Energy companies have insisted controversial rises in bills were partly down to green taxes but were accused of charging customers "the maximum price they feel they can get away with".
Senior executives from the "Big Six" - E.ON, British Gas, npower, EDF, Scottish Power and SSE - have been questioned by MPs about the recent increases by some of them.
The Energy and Climate Change Committee hearing was told rising wholesale costs and environmental "stealth taxes" were behind the average 9.1% hike.
But the businesses practices of the Big Six were called into question by the managing director of small, green energy firm Ovo Energy, who also faced the politicians.
Stephen Fitzpatrick told MPs he "can't explain" the price rises being imposed because his company was buying gas at a cheaper price - 5p a therm less - than it had in 2009.
Loyal bill-payers are charged a far higher rate, in some cases £200 more, and loaded with environmental costs than those who switch but the companies responsible go "unchallenged" by Ofgem, he said.
He said: "It looks to me like a lot of energy companies, a significant number of the Big Six, are charging the maximum price they feel they can get away with to the customers that they feel will not switch under any circumstances."
And he claimed if the Big Six charged the same unit rates as Ovo Energy did in 2012, then the total saving would be £3.7bn (£1.4bn in gas and £2.3bn in electricity).
Tony Cocker, chief executive of E.ON, which has yet to announce a price increase, said he had written to Prime Minister David Cameron calling for a competition commission inquiry to investigate the industry to help reassure customers.
Npower said it supported the call for an inquiry but Centrica (British Gas) and SSE said they were against.
An analysis by industry regulator Ofgem showed that wholesale prices have risen by 1.7% - adding just £10 to the average household bill of £600.
But npower's external affairs director Guy Johnson said that wholesale prices had increased by 3% and that wholesale prices accounted for 45% of their costs.

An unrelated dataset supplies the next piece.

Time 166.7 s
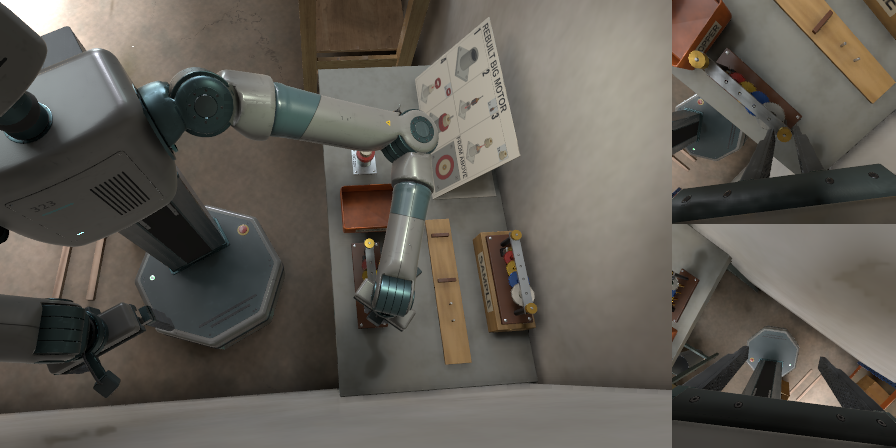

He also blamed the 11.1% increase on household bills announced last week by npower on green levies, saying they had increased by 31% and now accounted for 15% of the companies' costs.
In addition, he said that transport costs, which comprised 23% of their costs, had also increased by 10%.
When asked why, over the last few years, the Big Six had all increased prices at a similar level and at a similar time, they claimed it was because the majority of their costs were outside their control and therefore broadly the same.
William Morris, retail managing director of SSE, whose announcement of a 8.2% increase sparked the latest round of price rises, said that his company had been first to announce hikes at each time in the last two years.
He said that "85% of our costs are outside our control" and said that because of this "they are going to be similar at the same time".
Mr Cocker said that his firm E.ON would "hold out as long as we can" over a possible price rise.
However, he said the drivers for each firm to make the increases were similar, citing increases in transport and wholesale costs, and "environmental obligations" (green taxes).
Mr Cocker said that the green levies were a "stealth poll tax" and should be removed from energy bills and put into general taxation - a move the Liberal Democrats have indicated they may not oppose.
Mr Morris, of SSE, said that if the Government was to agree then that would "come straight off the customers' bills".